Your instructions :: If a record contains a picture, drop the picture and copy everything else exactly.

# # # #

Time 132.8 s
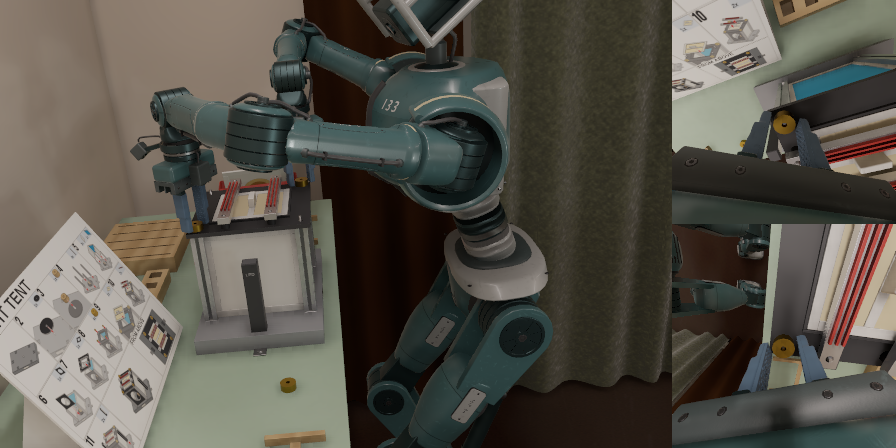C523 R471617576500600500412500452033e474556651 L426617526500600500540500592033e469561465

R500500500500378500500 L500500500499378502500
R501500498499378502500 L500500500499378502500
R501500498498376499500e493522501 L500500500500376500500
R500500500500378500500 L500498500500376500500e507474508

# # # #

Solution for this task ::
Time 132.8 s
C523 R471617576500600500412500452033e474556651 L426617526500600500540500592033e469561465

R500500500500378500500 L500500500499378502500
R501500498499378502500 L500500500499378502500
R501500498498376499500e493522501 L500500500500376500500
R500500500500378500500 L500498500500376500500e507474508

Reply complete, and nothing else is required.